Drogas, espiritualidad, psiquedélicos y pánico moral (I)


A Michael Pollan ya le conocía y había hablado de él, aqui en este post sobre «El dilema del omnivoro», su ultima entrega es la que me anima a escribir esta serie de post donde seguiré su rastro critico para plantear mi opinión sobre el tema de las drogas y al mismo tiempo divulgar algunas cuestiones relacionadas con su uso, tanto médico como recreativo. De su libro -que es en realidad una historia critica sobre los psiquedélicos- me ha gustado todo salvo su titulo: «cambiar la mente», no es tan fácil y puede estar haciendo publicidad de algo que en realidad el libro trata de desmentir.

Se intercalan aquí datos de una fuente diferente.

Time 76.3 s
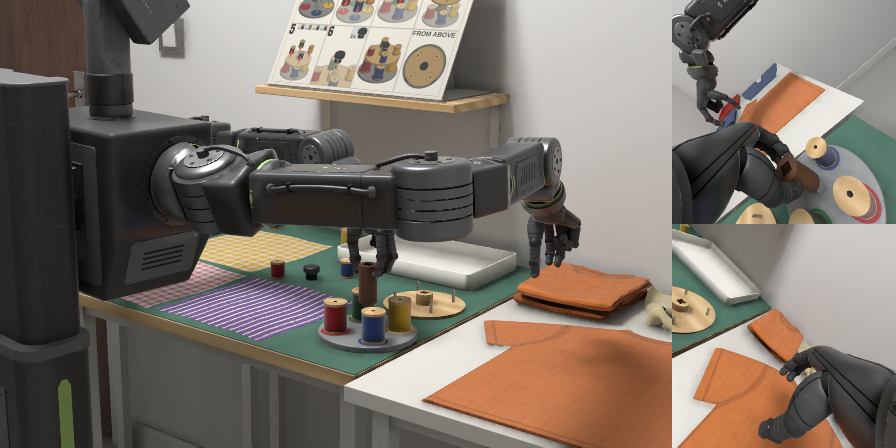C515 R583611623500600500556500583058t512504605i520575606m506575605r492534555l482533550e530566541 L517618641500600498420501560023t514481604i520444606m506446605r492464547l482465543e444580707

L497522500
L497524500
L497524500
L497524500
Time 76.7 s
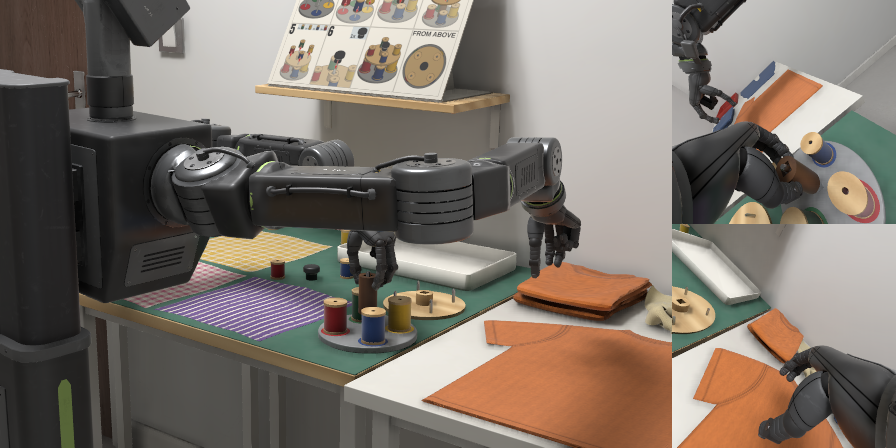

La mayor parte de la gente está en contra de las drogas sin que sepan bien a qué se refieren con esa palabra, para una persona común, droga es todo aquella sustancia ilegal que se consume por motivos de dependencia o de simple diversión, pero no las que les prescribe el médico, todo el mundo está de acuerdo en que las drogas son malas, generan adicción y degradan moral y sanitariamente a las personas que las consumen (algo que por desgracia es verdad). Dicho de otra manera: las drogas tienen mala prensa a pesar de que estamos constantemente tomando drogas, vale la pena decir ahora que la droga más consumida en nuestro país son los antidepresivos y los ansiolíticos. ¿Son estos principios drogas? Claro que lo son, pero la mayor parte de la gente considera que aquellas drogas que son consumidas por razones médicas no son en esencia drogas. La denominación de droga queda así para las sustancias ilegales.

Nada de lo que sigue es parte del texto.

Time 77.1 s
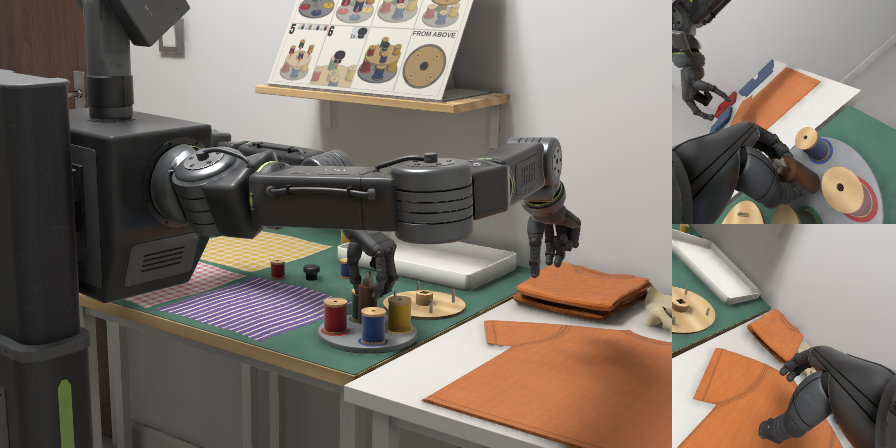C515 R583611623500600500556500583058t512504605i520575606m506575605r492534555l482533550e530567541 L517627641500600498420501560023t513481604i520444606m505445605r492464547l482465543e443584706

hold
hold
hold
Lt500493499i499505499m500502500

En realidad hay muchos fármacos que tienen efectos sobre el SNC, de manera que como aviso a mis lectores hablaré de drogas cuando hable de cualquier principio activo con efectos en el cerebro. Pero lo que a mi me interesa en este momento es separar a los psiquedélicos de las drogas en general, para ello tendré que empezar por definir qué es y qué no es un psiquedélico.

No todas las drogas que tomamos -aunque tengan efectos en el SNC- nos proporcionan experiencias psicodélicas. Las benzodiacepinas, el tabaco, el alcohol, el café o los antidepresivos tienen efectos sobre el cerebro pero de su uso no se deriva una experiencia psicodélica. Pueden ser excitantes o sedantes y a veces las dos cosas a la vez, a veces tienen incluso efectos paradójicos como el tabaco (excitan si estamos aburridos o nos relajan si estamos excitados).

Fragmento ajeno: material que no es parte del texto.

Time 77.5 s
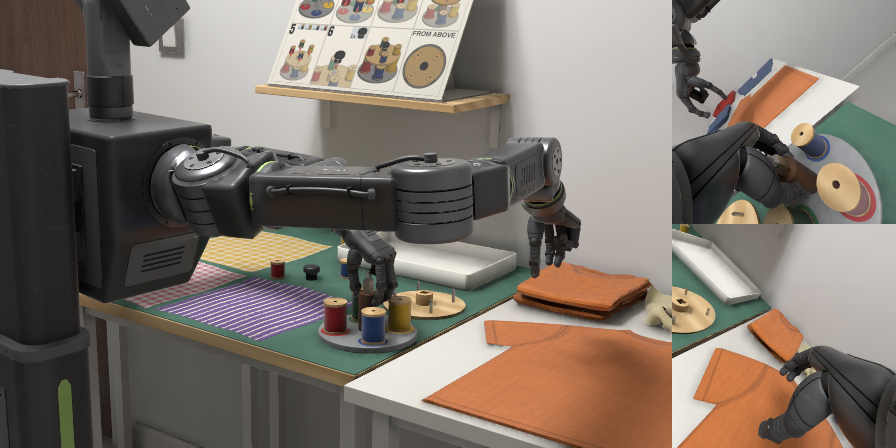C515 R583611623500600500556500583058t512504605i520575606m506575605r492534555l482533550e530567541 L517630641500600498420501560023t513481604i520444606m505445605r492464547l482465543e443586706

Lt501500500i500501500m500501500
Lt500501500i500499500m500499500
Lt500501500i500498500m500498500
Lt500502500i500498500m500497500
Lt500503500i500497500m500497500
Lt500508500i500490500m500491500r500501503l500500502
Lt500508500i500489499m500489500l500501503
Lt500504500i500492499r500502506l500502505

Otras drogas ilegales como el MDMA (éxtasis), la cocaína, las anfetaminas, la ketamina o los opiaceos tienen efectos psicotrópicos pero no psicodélicos, por eso se les llama psicomiméticos porque provocan efectos similares a la locura (a la psicosis), aunque la mayor parte de ellas se quedan en simples moduladores de la excitación-sedación. De sobra son conocidos los efectos sobre el dolor de los opiáceos, o sobre el cansacio o fatiga de la cocaína. Lo que caracteriza a estas drogas es que generan adicción, tolerancia y síndrome de abstinencia del mismo modo que el alcohol, el tabaco, las benzodiacepinas (tranquilizantes) y algunos antidepresivos.

Una buena definición de qué es un psiquedélico seria decir que con independencia de su mecanismo de acción (casi siempre subordinado a la serotonina) genera experiencias de tipo místico. Dicho de otra manera generan experiencias de tipo no-dual.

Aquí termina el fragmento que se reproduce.